La amistad llega en muchos casos a situarse por encima de la fraternidad. Ese compadre sin lazos de sangre, ata y libera - ambas cosas al mismo tiempo-, más que la coincidencia de apellidos.  Siquiera sea por el recurrente argumento  de que al uno te lo imponen y al otro lo eliges.

 

Me solivianta cómo los tiempos que corren han frivolizado el más noble sentimiento que exportamos. Amigo se ha convertido en una palabra manoseada hasta la impudicia. Como todo, ya no es cuestión de calidad, sino de cantidad. Eres reconocido en ese patio digital de vecindad por el número de amigos virtuales  que te conceden tal honor, mediante un abúlico toque táctil en una pantalla. Un amigo siempre respetará tu privacidad. Hoy, para serlo de alguien, conforme a los cánones de la dictadura tecnológica, no tienes otra que la de estar continuamente sobreexpuesto: si desapareces un minuto del escenario, eres ser inerte en el limbo del anonimato. Cuando  escuchas las sorprendentes apologías hacia famosos o influencers (otro palabro revestido de la cursilería intelectual que es el apropiamiento de idiomas ajenos) con amistades y visitas por millones, caes en la perplejidad de hasta qué punto se pudre la más hermosa de nuestras virtudes: la capacidad para hacer amigos analógicos, de los de carne y hueso, de los que se tocan, se dejan abrazar, te ríen o te lloran, en definitiva, te obsequian con momentos de gloriosa compañía.  

 

Han sido tiempos de Navidad. Antaño, para recuerdo en calenda tan señalada, lo habitual era un tarjetón, christmas, le llamábamos en buen y racional anglicismo. Un trazo manual de letra nos retrataba un estado de ánimo, incluso en el sucinto texto de felicitación.  Si la relación era potente y el contacto lejano, una conferencia telefónica proverbial en su brevedad, por aquello de las tarifas, acercaba con la voz lo que era imposible para la vista.

 

El móvil no ha cesado estos días atrás en el timbrazo de nuevos mensajes. Bastantes procedentes de remitentes que no acerté a localizar por su identificación con un número telefónico.

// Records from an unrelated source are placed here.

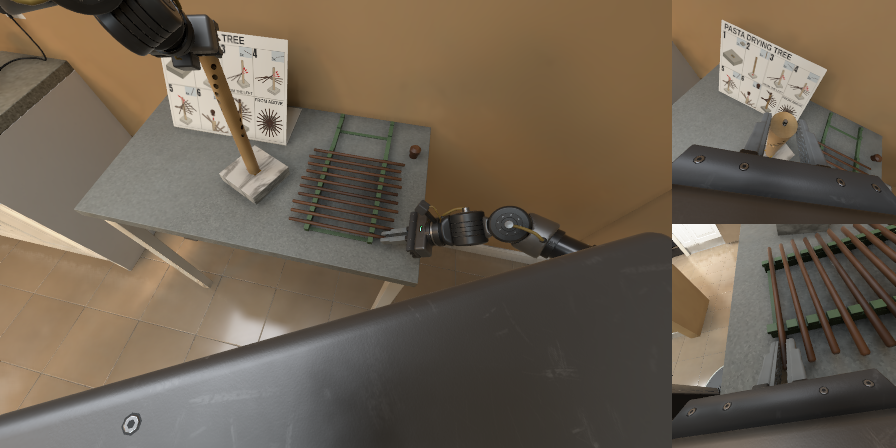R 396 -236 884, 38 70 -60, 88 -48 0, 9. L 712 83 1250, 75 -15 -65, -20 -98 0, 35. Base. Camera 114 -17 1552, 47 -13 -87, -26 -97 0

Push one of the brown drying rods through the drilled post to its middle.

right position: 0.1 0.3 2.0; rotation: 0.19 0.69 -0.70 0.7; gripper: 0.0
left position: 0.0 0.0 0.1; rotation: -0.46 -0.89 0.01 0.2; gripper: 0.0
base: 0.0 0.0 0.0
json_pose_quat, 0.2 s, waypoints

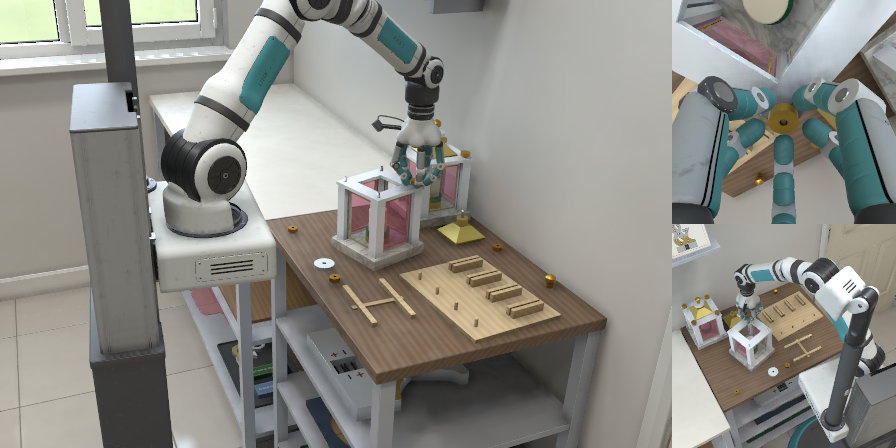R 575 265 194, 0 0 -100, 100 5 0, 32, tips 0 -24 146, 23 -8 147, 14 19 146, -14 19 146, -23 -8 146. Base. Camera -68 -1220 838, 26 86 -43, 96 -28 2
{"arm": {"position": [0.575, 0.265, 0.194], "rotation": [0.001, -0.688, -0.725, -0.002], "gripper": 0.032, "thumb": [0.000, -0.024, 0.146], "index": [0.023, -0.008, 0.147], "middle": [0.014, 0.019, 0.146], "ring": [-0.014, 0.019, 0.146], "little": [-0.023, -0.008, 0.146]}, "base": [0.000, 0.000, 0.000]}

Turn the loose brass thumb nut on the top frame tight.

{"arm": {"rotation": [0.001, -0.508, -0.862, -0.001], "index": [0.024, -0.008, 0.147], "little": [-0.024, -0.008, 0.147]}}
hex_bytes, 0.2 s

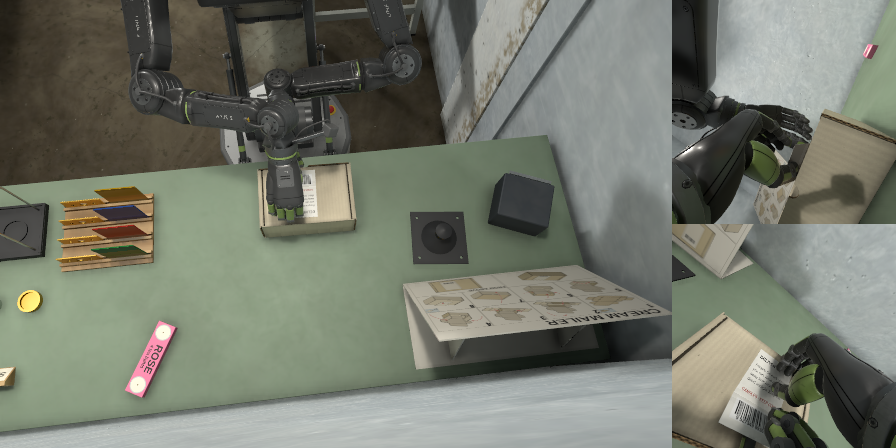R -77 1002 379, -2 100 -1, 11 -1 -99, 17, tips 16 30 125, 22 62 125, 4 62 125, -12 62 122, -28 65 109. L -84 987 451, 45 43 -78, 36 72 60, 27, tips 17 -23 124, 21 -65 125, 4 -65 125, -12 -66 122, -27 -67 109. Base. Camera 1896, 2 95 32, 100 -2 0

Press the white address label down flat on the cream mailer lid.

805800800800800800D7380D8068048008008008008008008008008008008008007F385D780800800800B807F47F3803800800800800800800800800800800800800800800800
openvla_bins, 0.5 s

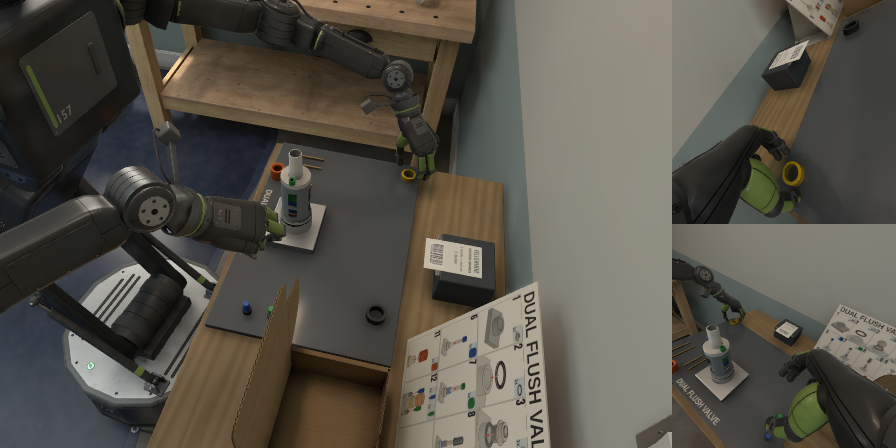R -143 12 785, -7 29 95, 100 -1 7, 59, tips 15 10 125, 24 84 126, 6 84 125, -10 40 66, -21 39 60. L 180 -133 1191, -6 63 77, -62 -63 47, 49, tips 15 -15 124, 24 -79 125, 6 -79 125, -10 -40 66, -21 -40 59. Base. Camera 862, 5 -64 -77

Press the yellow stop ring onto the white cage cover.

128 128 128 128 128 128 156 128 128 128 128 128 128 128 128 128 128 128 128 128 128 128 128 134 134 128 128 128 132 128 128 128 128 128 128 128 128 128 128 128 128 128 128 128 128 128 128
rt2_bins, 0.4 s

Casi todo felicitaciones y buenos deseos, quiero creer que sinceros, aunque carentes de las emociones que sí  encontré en un abrazo a pie de calle o de comida de camaradería, o en la emotiva voz de una llamada telefónica. Y casi todos, decorados con un montón de figurines, les llaman emoticonos, alusivos a las fiestas ya dejadas atrás, o de corazones que nunca podrán suplir un bien dicho te echamos de menos.

 

Son éstas mis razones para abjurar de modernos formulismos de amistad acomodaticia y ficticia, sin calor, sin proximidad, traducida en simbologías infantiles y palabras huecas en letras de molde, cada una igual a la siguiente, carentes del trazo lleno de sugerencias. No quiero practicar la amistad de ese modo. Me niego a devaluarla hasta tal extremo. Mis amigos, los de verdad, sé que están ahí y que me tendrán ahí, en esa  abstracción en la que han convertido hoy un mundo que, sin haber pasado mucho tiempo, fue real.